В итоге прервать Дедушкино ворчанье я так и не решился. Он выглядел таким довольным, целиком отдаваясь процессу, что можно было только порадоваться за старичка. Надсмотрщик тоже на ворчание не реагировал. Как человек тренированный, он вообще делал вид, будто ни на что не реагирует. Правда, лишь до той поры, пока в коридор не выплыл Балабанов. В этот самый момент невозмутимость надзирателя резко иссякла, и он торопливо направился к Андрею Ильичу, на ходу доставая из кармана пачку сигарет.
Я не без злорадства усмехнулся. Не позволяя курить нам, полудурок получал тем же концом и по тому же месту. Насколько ему это пришлось по нраву, стало видно из возмущенного бормотанья, которым они с Балабановым принялись пуляться друг в друга, не стесняясь нас.
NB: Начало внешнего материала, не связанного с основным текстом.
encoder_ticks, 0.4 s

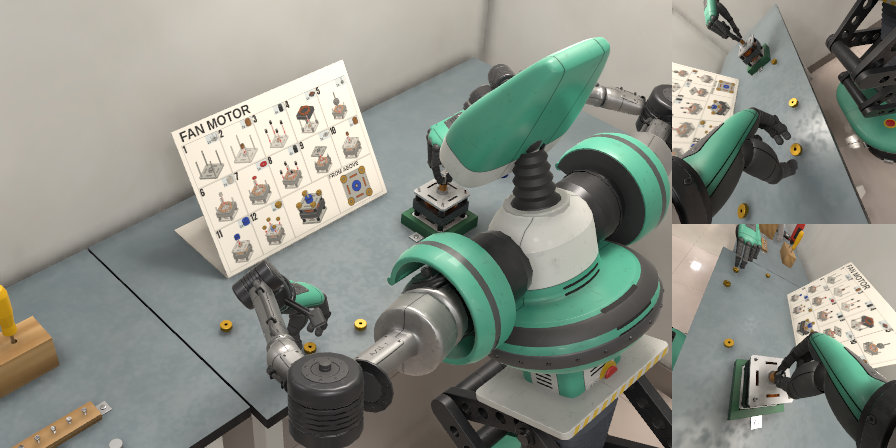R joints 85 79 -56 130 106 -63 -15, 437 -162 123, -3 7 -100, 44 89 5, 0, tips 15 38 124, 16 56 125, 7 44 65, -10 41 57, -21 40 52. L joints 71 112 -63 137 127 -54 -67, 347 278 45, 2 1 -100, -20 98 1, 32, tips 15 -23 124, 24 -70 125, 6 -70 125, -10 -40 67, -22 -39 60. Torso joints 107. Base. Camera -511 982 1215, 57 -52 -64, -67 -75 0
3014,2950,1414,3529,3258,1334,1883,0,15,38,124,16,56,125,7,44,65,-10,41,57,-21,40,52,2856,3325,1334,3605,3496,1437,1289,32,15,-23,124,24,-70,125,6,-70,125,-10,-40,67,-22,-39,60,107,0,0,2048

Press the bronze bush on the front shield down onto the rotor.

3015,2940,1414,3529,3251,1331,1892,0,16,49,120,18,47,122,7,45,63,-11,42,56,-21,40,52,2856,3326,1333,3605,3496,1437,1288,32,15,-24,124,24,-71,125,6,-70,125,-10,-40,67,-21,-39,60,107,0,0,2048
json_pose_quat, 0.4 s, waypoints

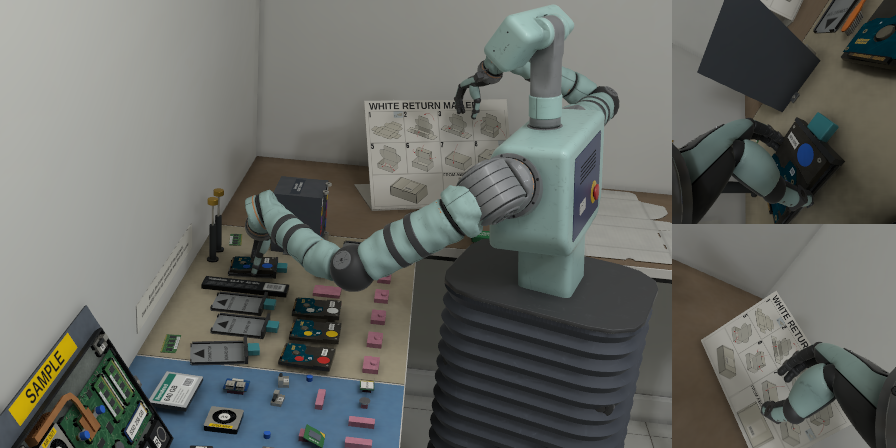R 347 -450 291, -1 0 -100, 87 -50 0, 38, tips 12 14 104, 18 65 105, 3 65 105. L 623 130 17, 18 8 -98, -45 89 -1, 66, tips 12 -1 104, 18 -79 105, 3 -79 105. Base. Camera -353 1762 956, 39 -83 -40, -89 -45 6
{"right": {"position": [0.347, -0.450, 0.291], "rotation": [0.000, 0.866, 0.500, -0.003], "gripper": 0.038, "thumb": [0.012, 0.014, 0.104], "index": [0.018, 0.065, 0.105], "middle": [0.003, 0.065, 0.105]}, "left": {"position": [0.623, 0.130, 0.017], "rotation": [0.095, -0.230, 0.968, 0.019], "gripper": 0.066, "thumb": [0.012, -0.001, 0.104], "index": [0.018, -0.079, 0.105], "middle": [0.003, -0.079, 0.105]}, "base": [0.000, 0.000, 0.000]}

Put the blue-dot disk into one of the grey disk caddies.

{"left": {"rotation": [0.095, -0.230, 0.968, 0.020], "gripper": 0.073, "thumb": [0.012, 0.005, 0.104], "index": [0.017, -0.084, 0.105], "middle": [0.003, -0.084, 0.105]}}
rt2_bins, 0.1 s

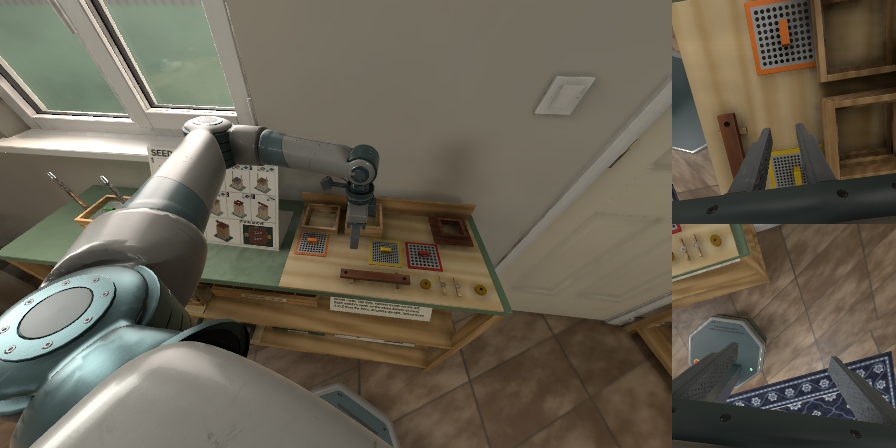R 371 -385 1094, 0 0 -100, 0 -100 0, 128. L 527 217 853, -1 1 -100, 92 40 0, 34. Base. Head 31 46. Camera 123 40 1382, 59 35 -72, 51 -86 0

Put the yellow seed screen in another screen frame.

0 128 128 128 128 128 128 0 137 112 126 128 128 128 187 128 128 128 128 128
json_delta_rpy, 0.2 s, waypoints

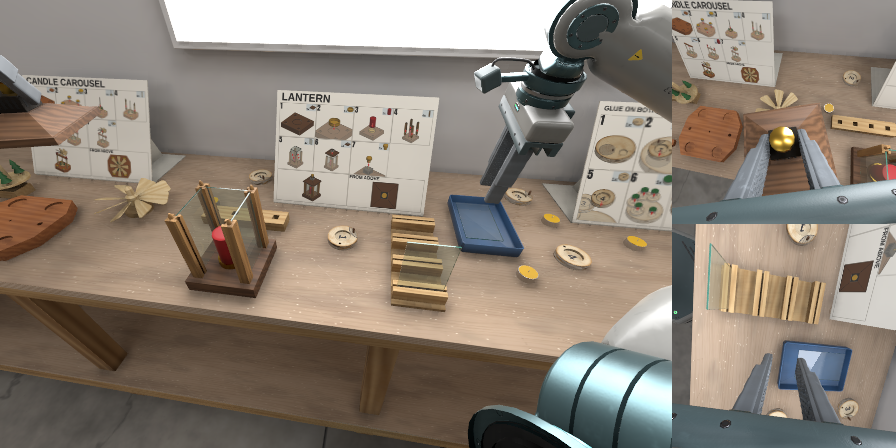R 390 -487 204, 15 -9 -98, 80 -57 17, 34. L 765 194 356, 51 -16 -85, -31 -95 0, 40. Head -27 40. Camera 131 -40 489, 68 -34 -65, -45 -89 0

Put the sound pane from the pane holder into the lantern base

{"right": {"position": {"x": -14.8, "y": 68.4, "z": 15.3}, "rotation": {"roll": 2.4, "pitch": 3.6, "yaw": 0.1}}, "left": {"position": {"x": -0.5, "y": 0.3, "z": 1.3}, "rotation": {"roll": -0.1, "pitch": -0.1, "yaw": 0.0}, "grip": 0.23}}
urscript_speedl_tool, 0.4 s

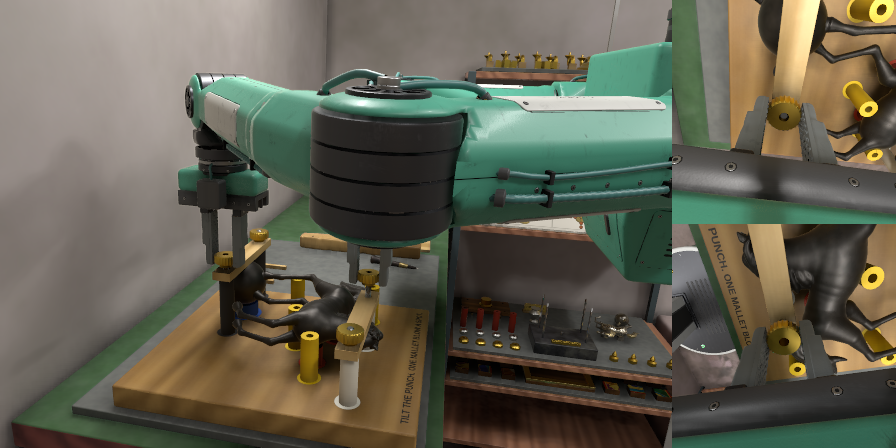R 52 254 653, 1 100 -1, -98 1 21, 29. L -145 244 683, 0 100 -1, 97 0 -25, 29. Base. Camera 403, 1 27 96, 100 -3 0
В процессе дискуссии надсмотрщик сжевал две сигареты целиком и одну до половины, потом грязно выругался и быстрым шагом скрылся в конце коридора — там у них, видимо, располагалась курительная комната.
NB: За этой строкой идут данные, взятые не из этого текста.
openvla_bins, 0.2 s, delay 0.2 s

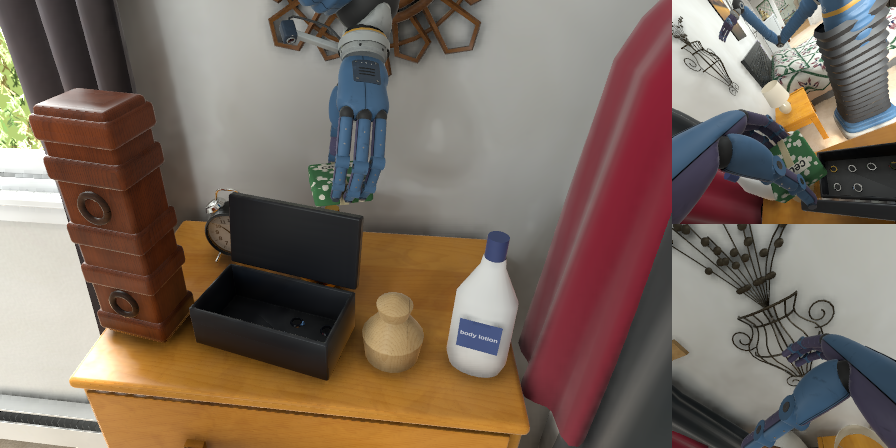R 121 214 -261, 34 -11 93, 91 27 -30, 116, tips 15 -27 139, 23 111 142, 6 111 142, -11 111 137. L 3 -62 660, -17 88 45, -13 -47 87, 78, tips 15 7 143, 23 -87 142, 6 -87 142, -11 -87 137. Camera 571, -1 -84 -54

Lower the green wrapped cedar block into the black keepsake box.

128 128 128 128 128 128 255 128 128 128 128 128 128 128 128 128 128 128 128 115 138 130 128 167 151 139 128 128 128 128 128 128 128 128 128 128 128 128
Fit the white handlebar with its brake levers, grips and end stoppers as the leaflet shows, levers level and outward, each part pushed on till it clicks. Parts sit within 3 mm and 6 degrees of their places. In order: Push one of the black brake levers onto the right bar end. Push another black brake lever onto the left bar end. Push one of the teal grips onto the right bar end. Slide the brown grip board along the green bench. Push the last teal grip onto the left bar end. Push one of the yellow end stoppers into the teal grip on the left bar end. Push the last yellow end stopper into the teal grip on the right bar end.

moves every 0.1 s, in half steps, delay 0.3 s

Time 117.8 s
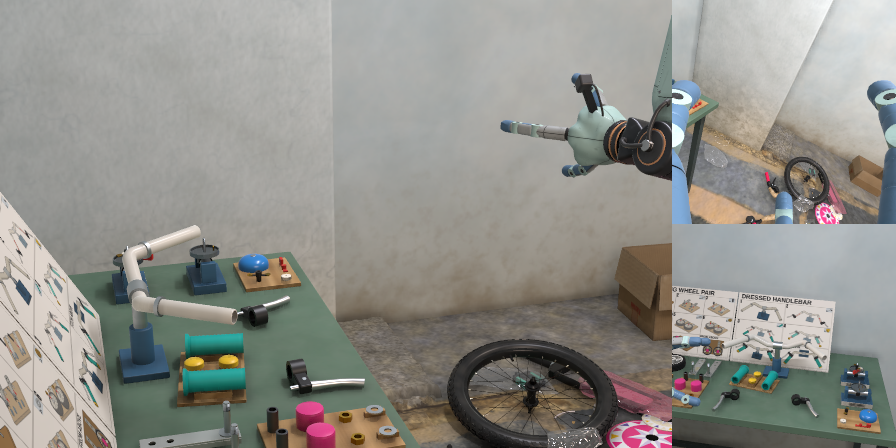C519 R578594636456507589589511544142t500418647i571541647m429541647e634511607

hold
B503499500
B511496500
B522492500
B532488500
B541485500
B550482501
А Балабанов, как ни в чем не бывало, подошел к нам, обвел всю компанию благодушным взглядом и сообщил:
— Ну что? Все свободны. Поздравляю. Отмучились.
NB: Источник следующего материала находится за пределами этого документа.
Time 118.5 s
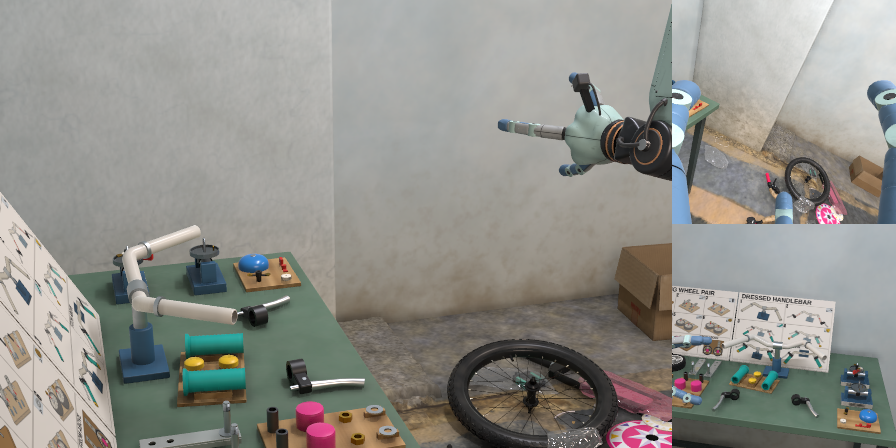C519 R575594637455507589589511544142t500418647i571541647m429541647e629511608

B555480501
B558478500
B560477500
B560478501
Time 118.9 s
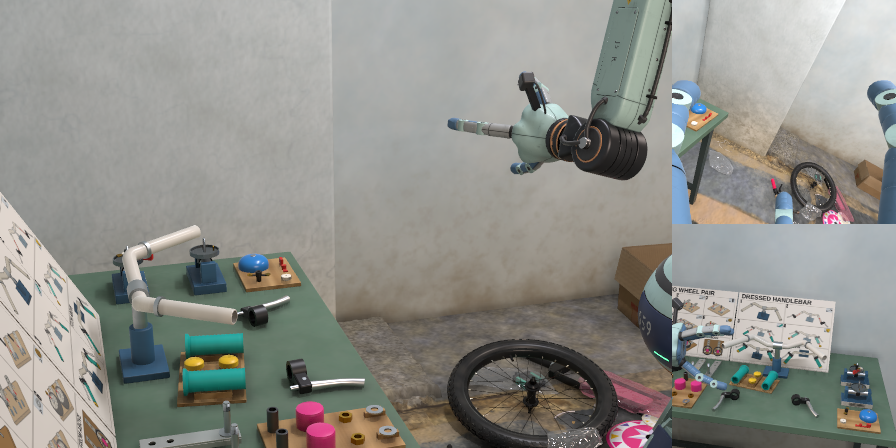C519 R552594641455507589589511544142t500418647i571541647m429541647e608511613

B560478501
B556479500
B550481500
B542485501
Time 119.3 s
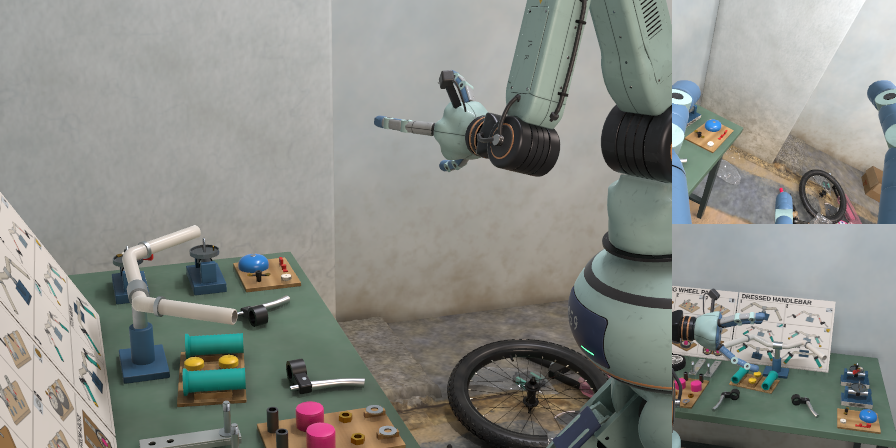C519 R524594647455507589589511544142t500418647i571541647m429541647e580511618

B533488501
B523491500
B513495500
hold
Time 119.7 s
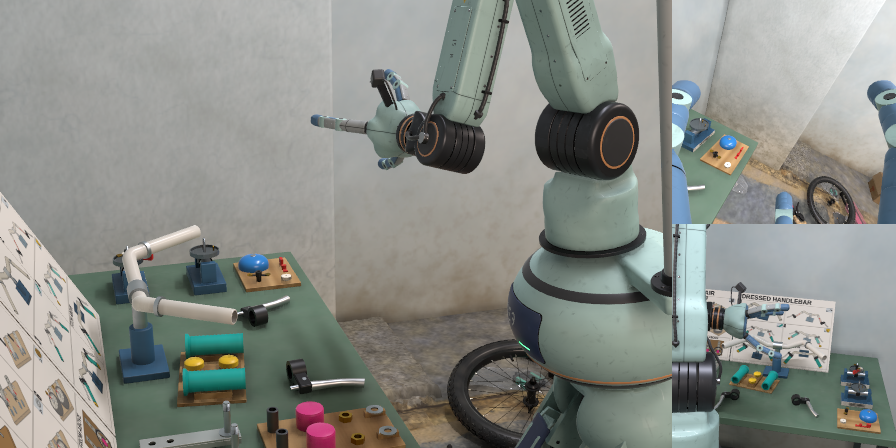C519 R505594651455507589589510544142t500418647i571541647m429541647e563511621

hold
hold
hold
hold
Я не поверил своим ушам. Он сказал — «Все»?! Таки да, он сказал — «Все»! И даже я! Если это была ошибка, то она мне понравилась. И, пока ему не пришло в голову исправлять ее, я заторопился следом за остальными — к лестнице, что вела вниз. На улицу, к свободе!
Однако далеко уйти не удалось. На лестнице меня догнал оклик Балабанова:
— Мешковский!
Его голос, несколько раз срикошетивший о стены, показался мне весьма неприятным. Даже, я бы сказал, несущим в себе какую-то угрозу.
— Чего? — я, тяжело вздохнув, обернулся. Прощай, свобода? Но на круглой физиономии Балабанова светилось все то же благодушие.
— Подожди-ка!
Я потерялся в догадках. Он все-таки собирается закрывать меня или нет?! Хитрит? Нацепил, сволочь, маску благодушия, а я голову ломай… И, плюнув на субординацию, я решил пойти ва-банк. Каким-нибудь хитрым образом заставить его раскрыть карты. А потому бросил ему под ноги раздраженное:
— Слышь, Балабанов! Я три часа не курил, у меня уши ниже колен болтаются! — Получилось грубовато, но я так и задумывал. Провокация должна провоцировать, правда? Тем более что он первым фамильничать начал. А я что — рыжий? Вот если бы он нежно да аккуратненько — дорогой Михаил Семенович, не будете ли вы столь любезны… Тогда и я мог бы так же — нет, Андрей Ильич, увольте, нахрен нужно… И чтобы да, так нет.
Балабанову моя грубость, однако, настроения не испортила. Он, видимо, решил, что мы знакомы уже достаточно для того, чтобы считаться закадычными друзьями. А закадычные друзья, как известно, могут позволить в общении между собой многое. Даже за кадык подержаться.